Hours of Operation:

Monday – Friday 8:30AM – 3:00PM

Contact Info:

Marcy Lawerence

108 4th Avenue

Sterling, IL 61081

815-625-7410

assessor@sterlingtownship.com

 

 

 

Q: Can I get assistance with the submission of Exemption forms?

The Sterling Township Assessor Office can help with the Senior Renewal Exemption and the Senior Freeze, and these exemptions must be submitted yearly. Application forms are not necessary for the Home Improvement Exemption. All other exemptions, including the first time Senior Exemption, must be completed in Morrison at the Courthouse in the Office of Supervisor of Assessments. The Sterling Township Assessor’s office is available to assist with and notarize Senior Renewal Exemption forms and Senior Freezes Monday through Friday 8:30 a.m. – 3 p.m. and/or will get the forms to Morrison; they are due July 1. The Sterling Township Assessor’s office staff is also present on Mondays at the Senior Center in Sterling from 9 a.m. – 2 p.m. to assist with Senior Renewal Exemption forms and Senior Freezes. Homeowners can get permits from the City or County when improving or demolishing a property. A permit prompts the City or County to notify the Assessors office which initiates a field inspection to verify the details of the demolition or new construction. To qualify for the Home Improvement Exemption the property must be owned and used exclusively for a residential purpose and be your permanent full time residence. Assessed Values are modified to account for demolition and/or any new construction to your property that increases its market value. If there is new construction, the Home Improvement Exemption is then processed. Submission of forms for the Home Improvement Exemption is not necessary.

 

Q: Where do my taxes go?

Property taxes are levied, collected, and spent locally to finance a major part of the services that units of local government provide to their residents.Services provided by the property tax:•Education•Municipalities•Counties•Parks•Sanitary Districts•Township Governments•Other Special DistrictsLocal government units (e.g., municipalities, townships, counties, schools, park districts) use property tax to finance the majority of services that they provide to their citizens. The largest share of local property tax (62 percent) goes to school districts for education. Other public services include police and fire protection, street maintenance, and recreation.

 

Q: How can assessments go up if the market isn’t going up ?

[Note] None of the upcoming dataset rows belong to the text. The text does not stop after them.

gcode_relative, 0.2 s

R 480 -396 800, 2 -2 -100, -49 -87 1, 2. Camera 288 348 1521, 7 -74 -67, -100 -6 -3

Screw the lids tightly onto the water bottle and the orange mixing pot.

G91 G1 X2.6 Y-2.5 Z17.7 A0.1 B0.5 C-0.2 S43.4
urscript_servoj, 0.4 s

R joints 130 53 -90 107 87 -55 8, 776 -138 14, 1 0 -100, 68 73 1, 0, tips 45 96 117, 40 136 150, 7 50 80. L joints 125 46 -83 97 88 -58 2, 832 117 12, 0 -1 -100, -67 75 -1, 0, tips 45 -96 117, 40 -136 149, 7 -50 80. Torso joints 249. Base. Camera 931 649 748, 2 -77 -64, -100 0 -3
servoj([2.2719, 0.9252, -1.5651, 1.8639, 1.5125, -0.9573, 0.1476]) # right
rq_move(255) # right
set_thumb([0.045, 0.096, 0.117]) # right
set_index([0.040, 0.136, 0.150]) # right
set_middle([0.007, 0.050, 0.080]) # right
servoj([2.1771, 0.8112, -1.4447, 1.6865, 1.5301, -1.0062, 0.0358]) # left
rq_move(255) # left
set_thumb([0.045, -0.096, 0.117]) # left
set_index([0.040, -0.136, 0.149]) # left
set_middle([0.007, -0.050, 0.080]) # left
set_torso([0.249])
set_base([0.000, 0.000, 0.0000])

Even in a down market, assessments can rise for the following reasons: By state law, assessments reflect the past three year’s sales and are based on a valuation day of January 1st of the current year. Therefore, they would not reflect the current market conditions. If you had a recent addition or improvement to your property, the assessment will change accordingly. On homestead property a home improvement exemption will be granted for 4 years, this reduction will be reflected on your tax bill

 

Q: What can I do if I feel I am being over-assessed ?

The first step is to determine if your assessment is out of line with the market by using an appraisal, or reviewing sales of comparable homes. Remember that these sales should have occurred within the prior three years. If your assessment reflects a value higher than the market, contact the Whiteside County Supervisor of Assessments office.

 

Q: How do I file a Complaint with the Board of Review ?

All complaints (appeals) to the Board of Review must be submitted in writing within 30 days of township publications which is typically September or October.

 

Q: Will my assessment increase because I recently purchased my home ?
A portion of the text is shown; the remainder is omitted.